Die larmoyanten Einlassungen des Slowenen Miro Cerar, die
besserwisserischen Ratschläge des Kroaten Zoran Milanovic oder gar
die unerhörte "Was geht es mich an"-Haltung des Ungarn Viktor Orbán!
Viele Stellungnahmen waren schlicht schaurig - und hatten nichts mit
der solidarischen Wertegemeinschaft zu tun, als die sich die EU gerne
präsentiert.
Die öffentlichen Beschuldigungen zeigen allerdings nur ein
unvollständiges Bild. Immerhin gelang es nämlich jenen
Regierungschefs, die sich zum Auftakt der Beratungen noch halsstarrig
und streitsüchtig gegeben hatten, im Laufe des Abends, sich
zusammenzuraufen - und gemeinsam mit ihren Amtskollegen ein
Maßnahmenpaket auf den Weg zu bringen, das sogar noch umfangreicher
ausgefallen ist als erwartet. Zwar blieb der große Wurf aus, aber
eben auch der große Knall. Die EU bewegt sich in der Flüchtlingskrise
einmal wieder wie bereits in der Staatsschuldenkrise: im
Schritttempo. Aber immerhin: Sie bewegt sich. Und widerlegt damit die
Mutmaßungen derer, die sie bereits voreilig komplett abgeschrieben
haben.
Gewiss, viele Maßnahmen wirken völlig unterdimensioniert. Wie
sollen 50.000 Quartiere in Griechenland reichen, wenn täglich
Tausende einreisen? Was nutzen Zusagen über die Umverteilung von
160.000 Flüchtlingen, wenn bisher nur einige Dutzend tatsächlich in
ein anderes EU-Land geflogen wurden?
Allerdings zeigen Erfahrungen zurückliegender Wanderungsbewegungen
aus dem Kosovo nach Deutschland, dass es gelingen kann, die Dynamik
zu bremsen - und damit Probleme beherrschbar zu machen. Genau darauf
zielen die Maßnahmen. Niemand behauptet, dass es bereits die Lösung
im Umgang mit den nach Europa strömenden Flüchtlingen ist. Aber es
ist zumindest eine Chance, den Fluss in geordnete Bahnen zu lenken.

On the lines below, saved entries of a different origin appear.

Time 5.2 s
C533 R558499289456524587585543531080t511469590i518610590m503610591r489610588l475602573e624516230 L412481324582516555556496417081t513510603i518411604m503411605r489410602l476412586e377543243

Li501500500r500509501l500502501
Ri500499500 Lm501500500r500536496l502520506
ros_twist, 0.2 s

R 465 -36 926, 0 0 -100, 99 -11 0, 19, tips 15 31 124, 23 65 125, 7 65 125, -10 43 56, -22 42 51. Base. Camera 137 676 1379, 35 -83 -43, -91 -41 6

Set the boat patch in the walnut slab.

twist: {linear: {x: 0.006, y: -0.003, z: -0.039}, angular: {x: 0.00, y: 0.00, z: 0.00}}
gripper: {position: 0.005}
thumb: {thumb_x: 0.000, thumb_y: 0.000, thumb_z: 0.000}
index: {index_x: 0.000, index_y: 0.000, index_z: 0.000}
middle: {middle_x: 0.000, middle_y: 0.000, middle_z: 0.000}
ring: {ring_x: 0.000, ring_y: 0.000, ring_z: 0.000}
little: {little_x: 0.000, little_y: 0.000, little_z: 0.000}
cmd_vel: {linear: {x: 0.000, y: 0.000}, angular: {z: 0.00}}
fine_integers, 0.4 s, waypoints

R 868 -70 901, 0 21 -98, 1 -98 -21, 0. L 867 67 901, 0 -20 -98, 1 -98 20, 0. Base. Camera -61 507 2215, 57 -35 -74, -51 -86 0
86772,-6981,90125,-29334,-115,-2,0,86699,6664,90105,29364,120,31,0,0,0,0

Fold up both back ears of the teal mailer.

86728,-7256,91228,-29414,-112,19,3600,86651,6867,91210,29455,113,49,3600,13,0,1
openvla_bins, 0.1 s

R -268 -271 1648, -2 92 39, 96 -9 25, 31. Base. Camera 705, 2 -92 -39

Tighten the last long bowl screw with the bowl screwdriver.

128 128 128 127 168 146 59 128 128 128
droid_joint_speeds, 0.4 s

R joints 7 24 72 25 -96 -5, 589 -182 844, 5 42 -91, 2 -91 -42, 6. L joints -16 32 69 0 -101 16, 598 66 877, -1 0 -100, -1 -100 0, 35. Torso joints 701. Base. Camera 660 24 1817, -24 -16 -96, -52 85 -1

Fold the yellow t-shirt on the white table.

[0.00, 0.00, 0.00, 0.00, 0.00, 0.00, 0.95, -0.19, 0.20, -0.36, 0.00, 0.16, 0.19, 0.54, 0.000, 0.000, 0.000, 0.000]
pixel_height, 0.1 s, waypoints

Die EU hat insofern an diesem Wochenende zwar ihre "große
Bewährungsprobe", von der Angela Merkel und EU-Kommissionschef
Jean-Claude Juncker zu Recht sprechen, noch längst nicht bestanden.
Genauso, wie die Schuldenkrise keineswegs überwunden war, als man
sich 2010 auf einen gemeinsamen Rettungsfonds geeinigt hatte. Aber
immerhin funktioniert sie noch in ihrer Funktion als Forum der
Aussprache und Verständigung. Das war nach all den Sprüchen vor dem
Sondertreffen nicht unbedingt zu erwarten.